Now you can go through these and continue adding the packages you want to your Bundle. Note that aptitude why is useful when trying to figure out the reason for a package being installed. Also, deborphan is helpful for removing leftover dependencies which are no longer needed. After a while, I ended up with a minimal bundle that looks like this:

<Bundle>
        <!-- packages -->
        <Package name='bcfg2-server'/>
                <!-- or dependencies -->
                <Package name='python-pyinotify'/>
                <Package name='ttf-dejavu-core'/>
        <Package name='bind9-host'/>
        <Package name='crda'/>
        <Package name='deborphan'/>
        <Package name='grub-pc'/>
        <Package name='language-pack-en'/>
        <Package name='linux-generic'/>
        <Package name='linux-headers-generic'/>
        <Package name='systemd-shim'/>
        <Package name='tasksel'/>
        <Package name='ubuntu-minimal'/>
        <Package name='ubuntu-standard'/>
                <!-- or dependencies -->
                <Package name='python3-gi'/>
                <Package name='wamerican'/>
                <Package name='wbritish'/>
        <Package name='vim'/>
</Bundle>

Once your bcfg2 -vqen output no longer shows Package entries, you can move on to the next section.

Manage users

The default setting in login.defs is for system accounts to be UIDs < 1000. We will ignore those accounts for now (you can manage them if you like at a later time).

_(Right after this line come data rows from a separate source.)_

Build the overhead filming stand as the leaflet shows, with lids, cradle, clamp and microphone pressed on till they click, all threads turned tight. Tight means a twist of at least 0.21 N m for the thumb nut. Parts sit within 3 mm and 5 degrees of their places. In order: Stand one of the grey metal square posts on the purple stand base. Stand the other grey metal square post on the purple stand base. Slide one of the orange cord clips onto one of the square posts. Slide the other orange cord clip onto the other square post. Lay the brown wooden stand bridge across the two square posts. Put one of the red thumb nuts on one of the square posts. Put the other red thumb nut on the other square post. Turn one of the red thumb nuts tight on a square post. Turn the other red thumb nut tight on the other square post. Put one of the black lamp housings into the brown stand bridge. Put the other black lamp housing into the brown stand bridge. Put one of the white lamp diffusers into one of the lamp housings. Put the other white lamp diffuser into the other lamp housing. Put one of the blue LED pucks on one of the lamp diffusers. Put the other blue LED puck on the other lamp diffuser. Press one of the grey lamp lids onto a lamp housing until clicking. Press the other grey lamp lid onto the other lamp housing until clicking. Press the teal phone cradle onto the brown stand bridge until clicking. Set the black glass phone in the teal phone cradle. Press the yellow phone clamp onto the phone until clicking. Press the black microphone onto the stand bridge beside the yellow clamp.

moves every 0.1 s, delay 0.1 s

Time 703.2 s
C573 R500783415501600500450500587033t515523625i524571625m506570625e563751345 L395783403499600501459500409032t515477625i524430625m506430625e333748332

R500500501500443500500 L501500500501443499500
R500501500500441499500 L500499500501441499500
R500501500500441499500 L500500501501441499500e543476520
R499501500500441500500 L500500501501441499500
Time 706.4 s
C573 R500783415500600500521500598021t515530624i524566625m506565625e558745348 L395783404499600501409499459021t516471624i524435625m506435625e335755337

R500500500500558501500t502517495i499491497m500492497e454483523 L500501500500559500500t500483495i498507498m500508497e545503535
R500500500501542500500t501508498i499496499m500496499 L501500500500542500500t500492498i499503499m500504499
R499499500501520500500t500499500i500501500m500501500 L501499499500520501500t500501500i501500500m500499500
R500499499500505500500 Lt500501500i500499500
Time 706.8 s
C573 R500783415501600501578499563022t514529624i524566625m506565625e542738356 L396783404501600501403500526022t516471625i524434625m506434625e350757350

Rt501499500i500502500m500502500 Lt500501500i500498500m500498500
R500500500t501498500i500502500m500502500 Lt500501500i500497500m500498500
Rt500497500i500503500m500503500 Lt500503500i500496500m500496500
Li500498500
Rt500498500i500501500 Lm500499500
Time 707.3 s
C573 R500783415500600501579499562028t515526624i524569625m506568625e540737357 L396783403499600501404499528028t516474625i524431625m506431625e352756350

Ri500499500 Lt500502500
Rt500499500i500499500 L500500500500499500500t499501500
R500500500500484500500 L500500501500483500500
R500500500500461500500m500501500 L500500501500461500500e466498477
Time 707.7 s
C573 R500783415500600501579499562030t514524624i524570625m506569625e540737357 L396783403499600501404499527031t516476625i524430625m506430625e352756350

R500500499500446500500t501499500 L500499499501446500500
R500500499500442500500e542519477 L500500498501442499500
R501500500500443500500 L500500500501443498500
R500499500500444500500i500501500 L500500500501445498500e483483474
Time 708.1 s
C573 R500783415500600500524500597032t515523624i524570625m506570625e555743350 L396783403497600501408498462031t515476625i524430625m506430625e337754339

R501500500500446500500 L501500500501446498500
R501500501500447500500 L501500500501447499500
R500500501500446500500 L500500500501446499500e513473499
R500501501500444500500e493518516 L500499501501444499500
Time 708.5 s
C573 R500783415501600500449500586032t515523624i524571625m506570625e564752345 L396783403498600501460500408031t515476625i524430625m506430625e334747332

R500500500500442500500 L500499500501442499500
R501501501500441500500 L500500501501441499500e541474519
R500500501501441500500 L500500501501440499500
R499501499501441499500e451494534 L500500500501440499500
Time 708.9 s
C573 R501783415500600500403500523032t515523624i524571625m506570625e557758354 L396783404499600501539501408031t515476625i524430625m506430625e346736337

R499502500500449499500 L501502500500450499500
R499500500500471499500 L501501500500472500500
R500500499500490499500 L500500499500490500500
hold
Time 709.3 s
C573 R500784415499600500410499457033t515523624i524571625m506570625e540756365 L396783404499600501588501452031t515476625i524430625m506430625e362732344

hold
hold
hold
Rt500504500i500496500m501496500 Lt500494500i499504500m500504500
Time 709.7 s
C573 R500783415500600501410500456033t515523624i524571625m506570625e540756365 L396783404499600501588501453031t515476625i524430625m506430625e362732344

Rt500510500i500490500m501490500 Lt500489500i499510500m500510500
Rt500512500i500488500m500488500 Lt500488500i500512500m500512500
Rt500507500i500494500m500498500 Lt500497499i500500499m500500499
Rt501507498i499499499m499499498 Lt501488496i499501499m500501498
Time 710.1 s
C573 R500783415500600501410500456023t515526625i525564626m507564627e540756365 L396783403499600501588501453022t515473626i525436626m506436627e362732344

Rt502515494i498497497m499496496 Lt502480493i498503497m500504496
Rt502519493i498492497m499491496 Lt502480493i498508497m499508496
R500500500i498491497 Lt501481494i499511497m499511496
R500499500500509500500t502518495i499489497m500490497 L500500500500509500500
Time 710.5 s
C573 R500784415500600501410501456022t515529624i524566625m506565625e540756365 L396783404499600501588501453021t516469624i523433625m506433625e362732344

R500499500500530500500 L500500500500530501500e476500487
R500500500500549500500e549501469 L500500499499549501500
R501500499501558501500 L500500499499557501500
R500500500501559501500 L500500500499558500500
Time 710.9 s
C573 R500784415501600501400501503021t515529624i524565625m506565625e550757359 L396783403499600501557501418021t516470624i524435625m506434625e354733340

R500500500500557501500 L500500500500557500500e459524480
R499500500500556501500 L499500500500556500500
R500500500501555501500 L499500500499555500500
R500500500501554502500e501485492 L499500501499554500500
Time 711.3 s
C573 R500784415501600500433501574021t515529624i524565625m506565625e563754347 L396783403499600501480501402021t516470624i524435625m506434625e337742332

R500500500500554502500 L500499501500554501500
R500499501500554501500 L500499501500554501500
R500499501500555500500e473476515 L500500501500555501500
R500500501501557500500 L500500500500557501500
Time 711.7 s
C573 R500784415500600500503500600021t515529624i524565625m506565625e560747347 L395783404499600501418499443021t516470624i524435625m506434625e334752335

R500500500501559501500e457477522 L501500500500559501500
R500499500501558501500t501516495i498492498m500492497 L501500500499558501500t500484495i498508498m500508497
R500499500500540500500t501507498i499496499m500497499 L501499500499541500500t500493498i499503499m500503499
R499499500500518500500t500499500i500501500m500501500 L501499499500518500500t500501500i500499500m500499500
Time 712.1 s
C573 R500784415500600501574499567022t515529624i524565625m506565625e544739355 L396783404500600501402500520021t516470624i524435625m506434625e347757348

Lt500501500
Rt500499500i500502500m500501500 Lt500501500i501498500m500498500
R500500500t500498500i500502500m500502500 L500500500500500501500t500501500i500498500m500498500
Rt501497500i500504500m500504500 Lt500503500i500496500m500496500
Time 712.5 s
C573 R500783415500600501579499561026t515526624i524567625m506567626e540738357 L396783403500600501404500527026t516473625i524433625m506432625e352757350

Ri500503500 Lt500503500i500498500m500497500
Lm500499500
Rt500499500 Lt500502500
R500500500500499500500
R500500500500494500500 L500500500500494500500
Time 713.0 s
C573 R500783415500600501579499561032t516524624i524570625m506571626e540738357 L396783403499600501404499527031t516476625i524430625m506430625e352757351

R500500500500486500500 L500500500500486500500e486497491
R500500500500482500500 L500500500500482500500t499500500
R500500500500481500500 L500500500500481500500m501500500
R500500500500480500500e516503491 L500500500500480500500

To ignore system UID/GIDs, add the following lines to bcfg2.conf (we will also ignore the nobody uid and nogroup gid–65534).

[POSIXUsers]
uid_blacklist = 0-999,65534
gid_blacklist = 0-999,65534

If you run the client again with bcfg2 -vqen, you should now see a POSIXUser entry and POSIXGroup entry for your user account (assuming this is a fresh install with a regular user).

You can manage this user by adding the following to your bundle.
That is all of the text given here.